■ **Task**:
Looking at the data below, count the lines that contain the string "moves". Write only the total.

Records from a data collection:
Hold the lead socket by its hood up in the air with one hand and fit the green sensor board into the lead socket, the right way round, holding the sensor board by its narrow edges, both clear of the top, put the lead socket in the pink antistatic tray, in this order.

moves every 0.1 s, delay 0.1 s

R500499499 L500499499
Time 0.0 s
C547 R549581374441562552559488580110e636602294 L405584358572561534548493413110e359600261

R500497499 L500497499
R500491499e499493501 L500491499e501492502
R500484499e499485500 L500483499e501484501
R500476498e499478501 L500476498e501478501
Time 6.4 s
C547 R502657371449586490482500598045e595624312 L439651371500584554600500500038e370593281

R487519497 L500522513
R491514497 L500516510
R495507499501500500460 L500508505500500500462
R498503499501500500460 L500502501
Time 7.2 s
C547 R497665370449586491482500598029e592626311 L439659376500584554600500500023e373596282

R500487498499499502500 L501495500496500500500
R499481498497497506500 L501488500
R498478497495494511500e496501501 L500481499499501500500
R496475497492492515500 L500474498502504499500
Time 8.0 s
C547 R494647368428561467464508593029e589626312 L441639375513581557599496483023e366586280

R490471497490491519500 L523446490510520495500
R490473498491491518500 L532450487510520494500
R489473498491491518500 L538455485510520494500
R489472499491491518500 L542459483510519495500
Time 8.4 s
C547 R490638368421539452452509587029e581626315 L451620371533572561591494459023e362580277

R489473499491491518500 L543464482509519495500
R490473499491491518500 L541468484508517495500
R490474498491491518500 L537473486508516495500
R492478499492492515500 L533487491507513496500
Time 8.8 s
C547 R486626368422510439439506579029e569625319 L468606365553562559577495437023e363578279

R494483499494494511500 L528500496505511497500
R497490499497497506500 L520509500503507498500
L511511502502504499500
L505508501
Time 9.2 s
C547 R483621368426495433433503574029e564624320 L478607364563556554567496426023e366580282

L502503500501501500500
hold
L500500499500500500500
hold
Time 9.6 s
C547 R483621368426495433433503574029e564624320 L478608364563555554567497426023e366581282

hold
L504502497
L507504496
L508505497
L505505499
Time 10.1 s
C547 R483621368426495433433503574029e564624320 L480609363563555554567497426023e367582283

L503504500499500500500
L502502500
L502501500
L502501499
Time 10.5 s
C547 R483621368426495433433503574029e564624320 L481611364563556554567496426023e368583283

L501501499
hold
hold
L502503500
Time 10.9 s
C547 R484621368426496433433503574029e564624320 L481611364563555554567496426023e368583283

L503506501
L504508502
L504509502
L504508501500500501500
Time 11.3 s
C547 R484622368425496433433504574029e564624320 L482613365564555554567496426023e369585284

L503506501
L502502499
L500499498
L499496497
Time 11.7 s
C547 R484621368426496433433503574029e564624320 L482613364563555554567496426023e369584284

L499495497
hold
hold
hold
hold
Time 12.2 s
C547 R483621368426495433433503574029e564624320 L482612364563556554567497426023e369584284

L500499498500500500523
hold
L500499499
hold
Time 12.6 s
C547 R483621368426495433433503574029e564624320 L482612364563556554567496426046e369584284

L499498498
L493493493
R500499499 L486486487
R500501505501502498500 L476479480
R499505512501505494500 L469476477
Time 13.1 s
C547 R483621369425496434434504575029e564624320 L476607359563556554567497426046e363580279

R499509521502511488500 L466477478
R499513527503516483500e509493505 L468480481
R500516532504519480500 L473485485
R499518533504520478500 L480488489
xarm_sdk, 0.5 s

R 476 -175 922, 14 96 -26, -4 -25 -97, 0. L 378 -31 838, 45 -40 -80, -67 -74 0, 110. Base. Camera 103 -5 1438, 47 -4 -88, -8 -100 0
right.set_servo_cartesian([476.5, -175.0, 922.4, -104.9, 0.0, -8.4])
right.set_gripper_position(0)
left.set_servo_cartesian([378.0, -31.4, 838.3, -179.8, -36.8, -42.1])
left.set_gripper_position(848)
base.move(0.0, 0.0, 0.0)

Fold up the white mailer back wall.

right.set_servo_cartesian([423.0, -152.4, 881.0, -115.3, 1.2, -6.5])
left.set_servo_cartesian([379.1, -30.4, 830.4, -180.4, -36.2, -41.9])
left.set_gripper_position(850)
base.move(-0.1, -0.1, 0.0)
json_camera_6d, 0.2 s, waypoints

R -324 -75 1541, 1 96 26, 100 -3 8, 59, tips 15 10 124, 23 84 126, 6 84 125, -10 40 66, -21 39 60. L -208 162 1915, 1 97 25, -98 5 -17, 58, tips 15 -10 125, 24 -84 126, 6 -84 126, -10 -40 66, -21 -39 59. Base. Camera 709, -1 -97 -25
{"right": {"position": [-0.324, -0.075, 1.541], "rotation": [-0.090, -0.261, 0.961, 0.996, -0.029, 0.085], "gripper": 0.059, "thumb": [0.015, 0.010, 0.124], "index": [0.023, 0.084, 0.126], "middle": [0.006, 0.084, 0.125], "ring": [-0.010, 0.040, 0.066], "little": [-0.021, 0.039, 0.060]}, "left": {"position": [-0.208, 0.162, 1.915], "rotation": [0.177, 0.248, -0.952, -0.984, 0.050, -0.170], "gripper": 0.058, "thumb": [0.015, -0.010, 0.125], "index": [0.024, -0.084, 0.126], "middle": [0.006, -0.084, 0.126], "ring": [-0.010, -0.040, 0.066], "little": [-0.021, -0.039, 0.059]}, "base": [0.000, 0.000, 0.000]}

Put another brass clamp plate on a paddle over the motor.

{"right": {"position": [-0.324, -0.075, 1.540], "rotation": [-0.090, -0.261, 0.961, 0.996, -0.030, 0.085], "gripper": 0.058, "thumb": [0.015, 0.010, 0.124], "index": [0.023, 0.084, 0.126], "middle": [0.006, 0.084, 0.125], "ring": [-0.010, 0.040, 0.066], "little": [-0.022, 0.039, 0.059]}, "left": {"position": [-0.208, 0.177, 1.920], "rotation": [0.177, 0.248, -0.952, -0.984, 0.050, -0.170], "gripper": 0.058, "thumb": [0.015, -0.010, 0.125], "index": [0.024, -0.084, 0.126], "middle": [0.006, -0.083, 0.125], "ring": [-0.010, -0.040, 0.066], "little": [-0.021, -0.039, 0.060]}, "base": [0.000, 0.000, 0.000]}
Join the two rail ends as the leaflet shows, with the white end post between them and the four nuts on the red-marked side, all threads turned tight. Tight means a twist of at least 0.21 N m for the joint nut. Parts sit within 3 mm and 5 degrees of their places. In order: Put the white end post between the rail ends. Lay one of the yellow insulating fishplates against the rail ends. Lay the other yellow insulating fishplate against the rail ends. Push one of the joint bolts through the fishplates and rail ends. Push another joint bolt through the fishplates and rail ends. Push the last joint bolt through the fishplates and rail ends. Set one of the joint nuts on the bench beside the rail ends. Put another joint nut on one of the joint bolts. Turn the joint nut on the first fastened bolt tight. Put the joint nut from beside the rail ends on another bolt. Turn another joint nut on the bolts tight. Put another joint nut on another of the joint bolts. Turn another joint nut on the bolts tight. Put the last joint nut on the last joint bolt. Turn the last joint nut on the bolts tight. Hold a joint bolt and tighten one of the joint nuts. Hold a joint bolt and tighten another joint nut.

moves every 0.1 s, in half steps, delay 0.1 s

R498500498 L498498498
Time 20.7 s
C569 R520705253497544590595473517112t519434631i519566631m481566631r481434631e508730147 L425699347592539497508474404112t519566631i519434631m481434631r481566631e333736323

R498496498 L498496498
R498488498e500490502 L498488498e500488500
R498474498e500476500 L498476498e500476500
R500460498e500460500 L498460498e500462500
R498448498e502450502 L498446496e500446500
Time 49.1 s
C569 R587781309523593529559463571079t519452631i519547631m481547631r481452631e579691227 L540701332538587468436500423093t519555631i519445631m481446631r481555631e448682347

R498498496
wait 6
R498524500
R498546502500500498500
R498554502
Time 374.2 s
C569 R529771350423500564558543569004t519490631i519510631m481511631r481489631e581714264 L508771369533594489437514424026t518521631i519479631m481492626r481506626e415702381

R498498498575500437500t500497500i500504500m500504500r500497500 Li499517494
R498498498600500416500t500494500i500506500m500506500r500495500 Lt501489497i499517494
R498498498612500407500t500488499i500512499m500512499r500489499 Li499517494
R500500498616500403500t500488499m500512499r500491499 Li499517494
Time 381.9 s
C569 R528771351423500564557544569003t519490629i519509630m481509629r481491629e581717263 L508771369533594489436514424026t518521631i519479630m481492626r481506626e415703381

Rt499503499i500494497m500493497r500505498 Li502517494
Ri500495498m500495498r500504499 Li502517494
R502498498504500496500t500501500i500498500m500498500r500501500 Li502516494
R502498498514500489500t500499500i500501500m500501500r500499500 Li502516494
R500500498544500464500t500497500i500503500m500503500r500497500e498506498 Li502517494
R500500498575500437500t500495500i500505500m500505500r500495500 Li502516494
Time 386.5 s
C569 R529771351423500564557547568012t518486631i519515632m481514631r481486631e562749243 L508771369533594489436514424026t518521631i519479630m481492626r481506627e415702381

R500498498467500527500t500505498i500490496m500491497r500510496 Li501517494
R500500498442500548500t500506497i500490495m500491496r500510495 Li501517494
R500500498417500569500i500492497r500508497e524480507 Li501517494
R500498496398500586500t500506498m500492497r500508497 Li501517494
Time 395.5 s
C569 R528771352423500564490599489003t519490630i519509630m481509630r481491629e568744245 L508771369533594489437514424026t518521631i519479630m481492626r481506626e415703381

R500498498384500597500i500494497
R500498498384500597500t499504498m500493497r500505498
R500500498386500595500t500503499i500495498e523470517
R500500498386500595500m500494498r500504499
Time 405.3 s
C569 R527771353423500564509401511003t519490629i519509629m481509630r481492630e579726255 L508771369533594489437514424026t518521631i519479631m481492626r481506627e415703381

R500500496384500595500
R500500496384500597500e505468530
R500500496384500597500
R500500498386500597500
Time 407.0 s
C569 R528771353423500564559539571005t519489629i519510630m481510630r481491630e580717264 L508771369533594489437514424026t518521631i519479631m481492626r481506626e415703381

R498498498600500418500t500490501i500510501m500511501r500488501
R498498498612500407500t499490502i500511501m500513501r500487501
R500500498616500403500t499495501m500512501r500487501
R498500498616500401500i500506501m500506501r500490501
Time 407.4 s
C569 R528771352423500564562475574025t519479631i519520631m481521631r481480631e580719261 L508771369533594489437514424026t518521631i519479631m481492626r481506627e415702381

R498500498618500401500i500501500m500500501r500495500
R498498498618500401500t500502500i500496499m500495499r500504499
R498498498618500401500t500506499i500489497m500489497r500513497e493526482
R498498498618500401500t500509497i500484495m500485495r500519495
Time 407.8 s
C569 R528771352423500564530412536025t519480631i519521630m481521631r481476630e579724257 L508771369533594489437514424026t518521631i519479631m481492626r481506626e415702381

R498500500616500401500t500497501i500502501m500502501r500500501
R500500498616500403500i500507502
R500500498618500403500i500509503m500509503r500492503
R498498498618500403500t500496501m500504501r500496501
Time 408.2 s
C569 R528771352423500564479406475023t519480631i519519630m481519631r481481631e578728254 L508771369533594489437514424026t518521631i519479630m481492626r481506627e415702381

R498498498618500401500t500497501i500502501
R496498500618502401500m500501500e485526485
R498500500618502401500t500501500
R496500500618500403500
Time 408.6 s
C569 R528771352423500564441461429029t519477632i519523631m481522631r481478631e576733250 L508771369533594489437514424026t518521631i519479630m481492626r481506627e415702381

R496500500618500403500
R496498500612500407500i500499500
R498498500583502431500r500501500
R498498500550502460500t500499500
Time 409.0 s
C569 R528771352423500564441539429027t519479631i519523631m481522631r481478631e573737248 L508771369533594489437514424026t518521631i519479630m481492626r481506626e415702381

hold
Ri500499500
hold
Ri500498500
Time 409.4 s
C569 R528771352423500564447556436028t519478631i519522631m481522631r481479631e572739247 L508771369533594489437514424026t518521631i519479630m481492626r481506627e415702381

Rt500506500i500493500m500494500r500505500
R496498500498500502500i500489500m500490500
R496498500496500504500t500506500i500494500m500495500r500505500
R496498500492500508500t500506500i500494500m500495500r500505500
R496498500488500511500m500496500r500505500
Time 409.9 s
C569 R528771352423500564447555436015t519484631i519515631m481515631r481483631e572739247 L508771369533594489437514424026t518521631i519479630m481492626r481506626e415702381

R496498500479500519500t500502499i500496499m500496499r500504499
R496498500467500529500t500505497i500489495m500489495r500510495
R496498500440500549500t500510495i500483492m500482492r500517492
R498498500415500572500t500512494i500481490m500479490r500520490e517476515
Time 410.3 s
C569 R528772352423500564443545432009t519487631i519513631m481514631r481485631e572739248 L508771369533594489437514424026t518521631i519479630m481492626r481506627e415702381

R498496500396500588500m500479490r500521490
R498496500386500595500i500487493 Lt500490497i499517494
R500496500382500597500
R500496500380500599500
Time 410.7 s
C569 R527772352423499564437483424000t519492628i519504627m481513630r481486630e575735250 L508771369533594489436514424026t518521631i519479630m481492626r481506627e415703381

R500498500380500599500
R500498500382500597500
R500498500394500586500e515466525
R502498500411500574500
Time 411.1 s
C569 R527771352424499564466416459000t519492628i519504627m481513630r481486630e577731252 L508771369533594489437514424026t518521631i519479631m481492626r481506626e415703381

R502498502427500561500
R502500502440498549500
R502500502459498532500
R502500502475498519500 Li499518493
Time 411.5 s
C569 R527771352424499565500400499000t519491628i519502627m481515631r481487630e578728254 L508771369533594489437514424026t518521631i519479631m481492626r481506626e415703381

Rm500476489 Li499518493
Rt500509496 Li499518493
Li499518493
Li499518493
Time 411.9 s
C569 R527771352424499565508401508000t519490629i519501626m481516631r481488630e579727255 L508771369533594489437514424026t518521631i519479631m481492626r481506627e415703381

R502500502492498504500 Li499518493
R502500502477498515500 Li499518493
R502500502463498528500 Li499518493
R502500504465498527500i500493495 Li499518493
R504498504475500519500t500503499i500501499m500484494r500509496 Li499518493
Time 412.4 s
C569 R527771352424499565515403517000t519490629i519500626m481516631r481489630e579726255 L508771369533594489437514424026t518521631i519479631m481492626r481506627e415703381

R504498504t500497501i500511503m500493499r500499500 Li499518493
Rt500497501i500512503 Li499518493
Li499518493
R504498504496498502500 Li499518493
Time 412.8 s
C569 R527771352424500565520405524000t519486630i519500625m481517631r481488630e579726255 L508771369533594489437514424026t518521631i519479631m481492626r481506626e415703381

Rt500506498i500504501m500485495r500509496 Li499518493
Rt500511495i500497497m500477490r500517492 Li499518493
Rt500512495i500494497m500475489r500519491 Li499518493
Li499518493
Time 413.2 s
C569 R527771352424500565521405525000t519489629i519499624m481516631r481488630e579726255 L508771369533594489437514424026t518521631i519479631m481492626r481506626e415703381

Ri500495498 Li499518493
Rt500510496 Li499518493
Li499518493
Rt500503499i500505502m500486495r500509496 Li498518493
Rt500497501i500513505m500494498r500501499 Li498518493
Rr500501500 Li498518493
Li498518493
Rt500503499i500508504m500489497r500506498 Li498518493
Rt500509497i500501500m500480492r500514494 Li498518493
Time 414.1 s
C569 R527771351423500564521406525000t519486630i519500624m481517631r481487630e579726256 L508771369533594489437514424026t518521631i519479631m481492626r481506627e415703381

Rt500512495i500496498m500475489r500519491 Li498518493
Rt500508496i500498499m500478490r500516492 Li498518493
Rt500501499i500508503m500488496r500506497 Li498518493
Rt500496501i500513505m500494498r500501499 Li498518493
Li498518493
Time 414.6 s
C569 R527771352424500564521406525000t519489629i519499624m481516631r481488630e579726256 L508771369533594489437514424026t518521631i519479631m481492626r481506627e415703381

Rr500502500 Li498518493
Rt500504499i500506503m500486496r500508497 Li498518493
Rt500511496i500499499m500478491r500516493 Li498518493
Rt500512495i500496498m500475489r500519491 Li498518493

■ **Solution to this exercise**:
2